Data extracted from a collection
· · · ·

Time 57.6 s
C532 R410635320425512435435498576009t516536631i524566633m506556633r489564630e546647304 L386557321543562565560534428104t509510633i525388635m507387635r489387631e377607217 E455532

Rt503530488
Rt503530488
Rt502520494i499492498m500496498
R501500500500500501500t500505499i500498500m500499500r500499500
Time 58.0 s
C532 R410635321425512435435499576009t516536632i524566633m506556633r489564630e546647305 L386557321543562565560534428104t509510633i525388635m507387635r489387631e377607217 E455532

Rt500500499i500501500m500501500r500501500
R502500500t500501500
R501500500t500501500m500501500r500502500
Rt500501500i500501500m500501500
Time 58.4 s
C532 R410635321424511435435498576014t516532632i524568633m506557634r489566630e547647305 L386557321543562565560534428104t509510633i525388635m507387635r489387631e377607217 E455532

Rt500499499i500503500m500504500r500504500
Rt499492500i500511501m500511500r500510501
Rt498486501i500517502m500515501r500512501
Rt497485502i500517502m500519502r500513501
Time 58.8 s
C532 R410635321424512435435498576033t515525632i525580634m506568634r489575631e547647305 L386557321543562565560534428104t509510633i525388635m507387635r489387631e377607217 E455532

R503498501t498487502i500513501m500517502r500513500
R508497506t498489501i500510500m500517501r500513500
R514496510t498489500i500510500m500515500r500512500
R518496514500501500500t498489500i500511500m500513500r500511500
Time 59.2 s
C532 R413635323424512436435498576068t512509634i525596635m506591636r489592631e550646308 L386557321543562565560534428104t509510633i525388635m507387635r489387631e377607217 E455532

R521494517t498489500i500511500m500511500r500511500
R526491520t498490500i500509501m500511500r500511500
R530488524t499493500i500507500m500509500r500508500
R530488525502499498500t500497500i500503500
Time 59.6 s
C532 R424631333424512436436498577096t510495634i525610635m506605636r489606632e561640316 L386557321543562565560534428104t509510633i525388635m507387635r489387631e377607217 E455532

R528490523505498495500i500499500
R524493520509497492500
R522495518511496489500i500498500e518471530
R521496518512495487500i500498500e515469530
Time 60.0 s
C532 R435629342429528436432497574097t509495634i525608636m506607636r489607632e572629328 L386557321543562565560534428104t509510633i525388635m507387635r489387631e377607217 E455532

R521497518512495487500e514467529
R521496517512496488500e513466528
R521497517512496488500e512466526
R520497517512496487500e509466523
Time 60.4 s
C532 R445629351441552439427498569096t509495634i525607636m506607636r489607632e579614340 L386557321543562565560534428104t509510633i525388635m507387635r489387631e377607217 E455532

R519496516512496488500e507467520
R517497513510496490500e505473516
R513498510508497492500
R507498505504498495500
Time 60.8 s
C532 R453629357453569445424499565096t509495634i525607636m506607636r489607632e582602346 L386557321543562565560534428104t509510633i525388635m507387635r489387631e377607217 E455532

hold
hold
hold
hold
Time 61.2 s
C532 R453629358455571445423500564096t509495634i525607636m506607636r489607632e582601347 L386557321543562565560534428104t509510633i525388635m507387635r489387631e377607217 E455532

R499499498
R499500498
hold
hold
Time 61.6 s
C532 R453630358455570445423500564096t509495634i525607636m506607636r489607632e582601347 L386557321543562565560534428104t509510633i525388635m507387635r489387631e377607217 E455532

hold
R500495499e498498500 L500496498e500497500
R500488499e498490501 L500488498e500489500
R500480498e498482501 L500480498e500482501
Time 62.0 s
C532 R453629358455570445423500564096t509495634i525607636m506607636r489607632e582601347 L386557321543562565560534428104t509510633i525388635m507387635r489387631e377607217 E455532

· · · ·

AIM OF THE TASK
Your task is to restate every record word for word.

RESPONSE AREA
Time 57.6 s
C532 R410635320425512435435498576009t516536631i524566633m506556633r489564630e546647304 L386557321543562565560534428104t509510633i525388635m507387635r489387631e377607217 E455532

Rt503530488
Rt503530488
Rt502520494i499492498m500496498
R501500500500500501500t500505499i500498500m500499500r500499500
Time 58.0 s
C532 R410635321425512435435499576009t516536632i524566633m506556633r489564630e546647305 L386557321543562565560534428104t509510633i525388635m507387635r489387631e377607217 E455532

Rt500500499i500501500m500501500r500501500
R502500500t500501500
R501500500t500501500m500501500r500502500
Rt500501500i500501500m500501500
Time 58.4 s
C532 R410635321424511435435498576014t516532632i524568633m506557634r489566630e547647305 L386557321543562565560534428104t509510633i525388635m507387635r489387631e377607217 E455532

Rt500499499i500503500m500504500r500504500
Rt499492500i500511501m500511500r500510501
Rt498486501i500517502m500515501r500512501
Rt497485502i500517502m500519502r500513501
Time 58.8 s
C532 R410635321424512435435498576033t515525632i525580634m506568634r489575631e547647305 L386557321543562565560534428104t509510633i525388635m507387635r489387631e377607217 E455532

R503498501t498487502i500513501m500517502r500513500
R508497506t498489501i500510500m500517501r500513500
R514496510t498489500i500510500m500515500r500512500
R518496514500501500500t498489500i500511500m500513500r500511500
Time 59.2 s
C532 R413635323424512436435498576068t512509634i525596635m506591636r489592631e550646308 L386557321543562565560534428104t509510633i525388635m507387635r489387631e377607217 E455532

R521494517t498489500i500511500m500511500r500511500
R526491520t498490500i500509501m500511500r500511500
R530488524t499493500i500507500m500509500r500508500
R530488525502499498500t500497500i500503500
Time 59.6 s
C532 R424631333424512436436498577096t510495634i525610635m506605636r489606632e561640316 L386557321543562565560534428104t509510633i525388635m507387635r489387631e377607217 E455532

R528490523505498495500i500499500
R524493520509497492500
R522495518511496489500i500498500e518471530
R521496518512495487500i500498500e515469530
Time 60.0 s
C532 R435629342429528436432497574097t509495634i525608636m506607636r489607632e572629328 L386557321543562565560534428104t509510633i525388635m507387635r489387631e377607217 E455532

R521497518512495487500e514467529
R521496517512496488500e513466528
R521497517512496488500e512466526
R520497517512496487500e509466523
Time 60.4 s
C532 R445629351441552439427498569096t509495634i525607636m506607636r489607632e579614340 L386557321543562565560534428104t509510633i525388635m507387635r489387631e377607217 E455532

R519496516512496488500e507467520
R517497513510496490500e505473516
R513498510508497492500
R507498505504498495500
Time 60.8 s
C532 R453629357453569445424499565096t509495634i525607636m506607636r489607632e582602346 L386557321543562565560534428104t509510633i525388635m507387635r489387631e377607217 E455532

hold
hold
hold
hold
Time 61.2 s
C532 R453629358455571445423500564096t509495634i525607636m506607636r489607632e582601347 L386557321543562565560534428104t509510633i525388635m507387635r489387631e377607217 E455532

R499499498
R499500498
hold
hold
Time 61.6 s
C532 R453630358455570445423500564096t509495634i525607636m506607636r489607632e582601347 L386557321543562565560534428104t509510633i525388635m507387635r489387631e377607217 E455532

hold
R500495499e498498500 L500496498e500497500
R500488499e498490501 L500488498e500489500
R500480498e498482501 L500480498e500482501
Time 62.0 s
C532 R453629358455570445423500564096t509495634i525607636m506607636r489607632e582601347 L386557321543562565560534428104t509510633i525388635m507387635r489387631e377607217 E455532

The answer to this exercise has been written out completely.